But that was exactly the scenario I tested in both my cases.
ESXi host, TNS/TNC physical installation.
When using the combination TNS, ESXi8, nfs4, onboard NIC things work, when using the combination TNS, ESXi8, nfs4, MLX NIC things didnt work.
I totally understand that you don’t … fancy… MLX cards. but I offered to run the same test on a Chelsio card I have…
I am fine just running this on Core.
By the time you guys stop supporting it ESXi is dead for @ home anyway, just thought you might want to fix this since it came up a couple of times before I experienced it and ppl just circumvented the problem (mainly by going to nfs3).

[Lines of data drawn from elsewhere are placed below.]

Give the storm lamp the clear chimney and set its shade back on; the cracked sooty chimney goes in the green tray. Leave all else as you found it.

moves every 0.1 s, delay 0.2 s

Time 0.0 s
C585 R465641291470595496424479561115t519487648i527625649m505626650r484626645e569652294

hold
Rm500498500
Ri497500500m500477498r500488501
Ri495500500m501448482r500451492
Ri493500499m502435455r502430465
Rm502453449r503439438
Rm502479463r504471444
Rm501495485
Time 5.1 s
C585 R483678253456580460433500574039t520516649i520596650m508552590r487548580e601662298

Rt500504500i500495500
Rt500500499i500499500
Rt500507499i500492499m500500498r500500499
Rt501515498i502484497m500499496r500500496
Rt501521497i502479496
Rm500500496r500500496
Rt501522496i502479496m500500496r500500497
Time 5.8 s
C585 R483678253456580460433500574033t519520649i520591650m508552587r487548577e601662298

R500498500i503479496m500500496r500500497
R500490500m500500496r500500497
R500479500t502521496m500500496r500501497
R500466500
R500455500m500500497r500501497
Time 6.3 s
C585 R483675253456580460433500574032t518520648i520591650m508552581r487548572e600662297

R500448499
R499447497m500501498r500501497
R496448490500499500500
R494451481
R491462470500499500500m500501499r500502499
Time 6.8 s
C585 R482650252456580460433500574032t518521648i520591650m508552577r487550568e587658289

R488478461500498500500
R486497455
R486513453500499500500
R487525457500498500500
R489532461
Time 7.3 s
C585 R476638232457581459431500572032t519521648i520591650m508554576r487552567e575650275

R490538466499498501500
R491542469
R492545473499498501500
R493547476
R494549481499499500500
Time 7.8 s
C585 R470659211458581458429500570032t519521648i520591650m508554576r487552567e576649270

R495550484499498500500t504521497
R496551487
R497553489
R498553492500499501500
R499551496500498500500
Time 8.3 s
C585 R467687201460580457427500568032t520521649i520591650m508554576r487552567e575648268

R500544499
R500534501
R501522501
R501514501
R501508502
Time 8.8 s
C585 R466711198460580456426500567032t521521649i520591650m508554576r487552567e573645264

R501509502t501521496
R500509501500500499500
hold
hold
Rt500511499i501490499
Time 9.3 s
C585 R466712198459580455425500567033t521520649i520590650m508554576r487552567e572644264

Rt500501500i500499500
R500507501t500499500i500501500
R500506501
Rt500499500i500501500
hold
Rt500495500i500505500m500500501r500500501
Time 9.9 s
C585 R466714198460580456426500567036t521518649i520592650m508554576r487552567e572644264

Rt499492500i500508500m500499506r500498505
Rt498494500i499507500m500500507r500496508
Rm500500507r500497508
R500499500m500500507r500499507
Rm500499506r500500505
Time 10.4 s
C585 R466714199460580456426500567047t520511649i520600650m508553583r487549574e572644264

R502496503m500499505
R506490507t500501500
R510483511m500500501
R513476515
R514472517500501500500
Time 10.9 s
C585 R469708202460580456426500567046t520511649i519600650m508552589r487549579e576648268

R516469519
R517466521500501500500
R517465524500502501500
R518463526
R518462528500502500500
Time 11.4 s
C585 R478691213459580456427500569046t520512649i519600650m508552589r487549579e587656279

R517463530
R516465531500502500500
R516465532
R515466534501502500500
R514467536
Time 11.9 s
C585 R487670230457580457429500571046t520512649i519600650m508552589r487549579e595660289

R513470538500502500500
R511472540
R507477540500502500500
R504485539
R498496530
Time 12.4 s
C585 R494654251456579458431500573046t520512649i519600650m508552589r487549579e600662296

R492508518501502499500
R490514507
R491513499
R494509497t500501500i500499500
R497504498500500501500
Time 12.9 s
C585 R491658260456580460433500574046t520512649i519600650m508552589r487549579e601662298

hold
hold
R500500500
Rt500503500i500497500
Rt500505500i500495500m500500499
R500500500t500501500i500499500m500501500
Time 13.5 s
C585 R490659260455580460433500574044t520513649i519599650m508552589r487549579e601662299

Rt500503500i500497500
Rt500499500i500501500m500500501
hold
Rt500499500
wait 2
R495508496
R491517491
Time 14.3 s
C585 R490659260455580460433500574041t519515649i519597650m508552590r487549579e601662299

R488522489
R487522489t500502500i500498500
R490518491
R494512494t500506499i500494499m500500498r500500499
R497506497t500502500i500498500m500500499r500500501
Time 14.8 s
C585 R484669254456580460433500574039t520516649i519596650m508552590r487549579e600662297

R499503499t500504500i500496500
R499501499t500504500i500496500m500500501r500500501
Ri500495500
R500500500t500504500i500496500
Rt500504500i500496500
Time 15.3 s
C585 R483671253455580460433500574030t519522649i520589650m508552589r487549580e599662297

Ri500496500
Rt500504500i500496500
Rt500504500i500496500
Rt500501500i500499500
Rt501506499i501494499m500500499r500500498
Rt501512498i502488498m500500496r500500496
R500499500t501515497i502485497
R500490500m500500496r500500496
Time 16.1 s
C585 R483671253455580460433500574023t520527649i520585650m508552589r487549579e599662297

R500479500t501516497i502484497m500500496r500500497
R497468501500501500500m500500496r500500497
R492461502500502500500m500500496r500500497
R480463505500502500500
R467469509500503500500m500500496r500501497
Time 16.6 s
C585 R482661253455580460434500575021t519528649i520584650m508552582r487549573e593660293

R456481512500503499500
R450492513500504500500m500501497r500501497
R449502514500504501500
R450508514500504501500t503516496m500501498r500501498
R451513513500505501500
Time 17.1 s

Sorry I misunderstood this. As with Davvo, I was confused by the comment about physical TrueNAS working fine.
Mellanox NICs should be OK
I’d suggest describing things in a different order to clarify
TrueNAS Baremetal with Mellanox NIC
Connecting via NFSv4 on (what speed)
to ESXi8 host with what NIC?
The fact that it works on onboard NIC makes me think there’s a networking issue.
Have you checked for any packet losses in NICs or switches.
Alright, I see I did not manage to make myself clear
The initial attempt was with a virtualized setup since that is what I want to run to save the overhead of a second box. I setup TNS in a VM, shared a NFS drive via NFS4 and it didnt work. The same share via NFS3 worked. I setup a TNC vm with the same drives/virtual HW and NFS4 worked. I verified that even the latest RC of TNS is not working.
I then opened a ticket upon your advice.
In the ticket they asked me to verify the issue on a physical TNC implementation.
I did that doing a simple test in my office with only basic Ethernet (assuming it was more related to the nfs process) - this worked fine. This was using to onboard NIC (Intel i210) of the X12STH-LN4F. I therefore closed the ticket since I assumed a physical box works fine and this must be related to virtualization.
I went on to set up a physical TNS box with the target HW. I tried the NFS4 connection again and it failed. This was using a MLX CX5 25G nic.
I tested connecting via the onboard i210AT (on an Asus Z11PA-U12), that was working fine. Therefore I opened the second ticket stating that the issue persists and seems to be related to the chose NIC, seemingly being a problem with the MLX over the Intel onboard NIC. This ticket got closed.
After that I reinstalled the same box with TNC which is now working fine again with the same physical HW on NFSv4
I don’t think this should be related to networking, as the same hardware with the same networking setup is working perfectly fine with TNC, but has problems with TNS.
The only moving part in this is the OS on the box.
There’s more switches in the path on 1G than on 25/100G…
No packet loss I have seen, also I don’t think it would fit the picture.
Packet loss should come around as low transfer speeds or transfer breaking completely, not as inability to initiate a transfer in the first place.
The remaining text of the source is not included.